HD 83443 b / Buru

Discovery
- Discovered by: Mayor et al.
- Discovery site: France
- Discovery date: April 15, 2000
- Detection method: Doppler Spectroscopy

Orbital characteristics
- Semi-major axis: 0.039 AU (5,800,000 km)
- Eccentricity: 0.013 ± 0.013
- Orbital period (sidereal): 2.98565 ± 0.00003 d
- Time of periastron: 2,451,497.5 ± 0.3
- Argument of periastron: 11 ± 11
- Semi-amplitude: 56.3 ± 1.4
- Star: HD 83443

= HD 83443 b =

Extrasolar planet in the constellation Vela

HD 83443 b is an extrasolar planet approximately 134 light-years away in the constellation of Vela.
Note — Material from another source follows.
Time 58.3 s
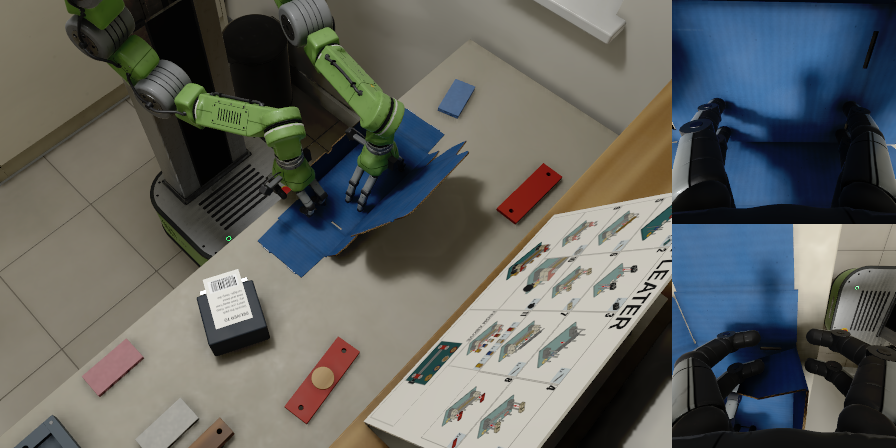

It was discovered in 2000 by the Geneva Extrasolar Planet Search Team led by Michel Mayor. It has a minimum mass comparable to Saturn, and its orbit is one of the shortest known, 1/25th that of Earth's. It takes only three days to complete one revolution around the star.

The planet HD 83443 b is named Buru. The name was selected in the NameExoWorlds campaign by Kenya, during the 100th anniversary of the IAU. Buru means dust in the Dholuo language.